O Brasil pós-crise precisará de liquidez e de novas formas de investimentos para as pequenas e médias empresas

As grandes empresas, para conseguirem suportar aos efeitos da crise imposta pela pandemia estão reforçando os seus caixas através da abertura de capital (IPO), emissão de debentures ou oferta subsequente de ações (“follow-on”), operações que objetivam captar recursos das poupanças de populares e reforçar o seu caixa. Essas modalidades de captação são as menos onerosas para as empresas, mesmo com todos os incentivos de redução das taxas de juros e Selic bancários.

Contudo, infelizmente, essas modalidades de captação são acessíveis apenas às grandes empresas, o que não é a realidade do mercado brasileiro, eis que somente 5% das empresas brasileiras são consideradas de grande porte. Ou seja, o ambiente empresarial do Brasil é composto, majoritariamente, por pequenas e médias empresas, as quais se financiam através de recursos próprios (operação), dos sócios ou dos bancos, essa última é extremamente onerosa por causa dos juros, necessidades de garantias e prazos exíguos.

Com a intenção de colocar todos na mesma página, ressalta-se que as empresas se financiam das seguintes formas: i) dinheiro das pessoas físicas dos sócios/acionistas; ii) recursos da operação (dos lucros que a empresa gera ao longo do tempo); iii)  empréstimos bancários;  iv)  recursos de investidores; v) emissão de valores mobiliários (debentures, ações).

Contudo, no Brasil, a modalidade de captação de recursos por emissão de valores mobiliários é inacessível para as empresas de pequeno e médio porte, pois existem inúmeras e rigorosas exigências, que são importantes para proteger os investidores, mas dificultam o ingresso das empresas de pequeno e médio porte, que é a maioria do mercado brasileiro.

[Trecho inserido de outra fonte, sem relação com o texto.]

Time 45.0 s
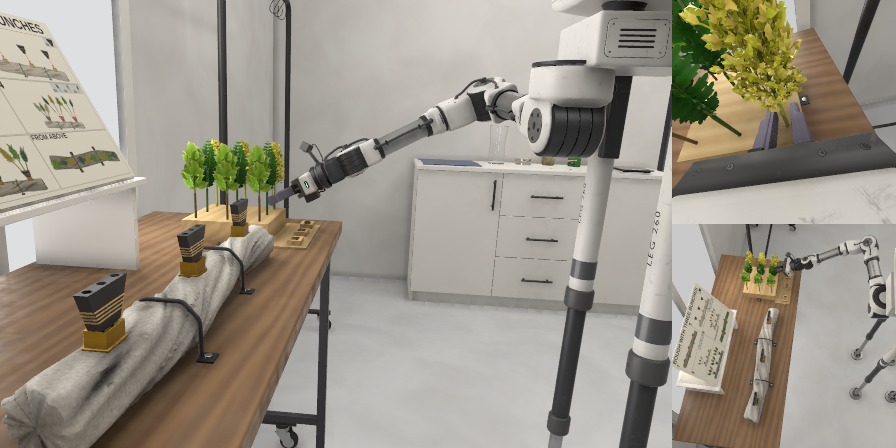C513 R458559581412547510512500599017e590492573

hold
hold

Dessa forma, facilitar o acesso de empresas de pequeno e médio porte aos recursos das poupanças de populares, conjuntamente com a criação de regras que tragam segurança ao investidor é um passo importante para o crescimento econômico do país. Isso porque não há dúvidas que a captação de recursos pela emissão de valores mobiliários e a modalidade mais eficiente, pois a contrapartida é a menos onerosa para a empresa, a divisão de parte do lucro.

Como possível alternativa para ajudar as empresas de pequeno e médio porte, a Instrução 588 da CVM regulamentou as plataformas de Equity Crowdfunding, que objetivam criar um espaço para que essas empresas, normalmente startups, façam “ofertas públicas” e captem recursos financeiros de investidores interessados (poupanças de populares), os quais, em contrapartida, receberão o direito de serem acionistas dessas empresas, caso elas sobrevivam ao ambiente empresarial e se convertam em S/A. 

Essa instrução, corretamente, fomenta um novo modelo de captação de recursos, menos regulado, mais barato, ágil e focado em empresas de maiores riscos e incertezas – empresas de pequeno e médio porte. No entanto, alguns questionamentos são relevantes para esse mercado: e a liquidez desse mercado onde está? existe a possibilidade de criarmos vendas secundárias (entre investidores)? Todas as empresas conseguirão se transformar em S/A? Quantas empresas são S/As no Brasil?

A ideia desse artigo não é responder aos questionamentos, mas buscar reflexões para que novas mudanças sejam implementadas na instrução 588 ou que as regras de abertura de capital sejam facilitadas. Não há dúvidas que fomentar o mercado de investimentos é preciso, que empresas geram riquezas e auxiliam no desenvolvimento econômico. Mas, mercados de investimentos com pouca liquidez não são atrativos e não geram incentivos aos investidores.

Assim, é preciso pensar em soluções eficientes para que as empresas tenham acesso a recursos financeiros menos onerosos e eficientes, seja através da redução de regras para o acesso ao mercado de capitais tradicional ou mercado de capitais alternativos, que pode ser através das plataformas de Equity Crowdfunding ou outros tipos de captação, desde que essas ganhem a permissão de criar um ambiente de trocas entre investidores (vendas secundárias), o que certamente trará o interesse de novos investidores, pois a existência de liquidez conjuntamente com a possibilidade de ganhos é um excelente atrativo ao investidor e, consequentemente ao mercado.


Renan Bocaccio
Membro da Divisão Jurídica da FEDERASUL.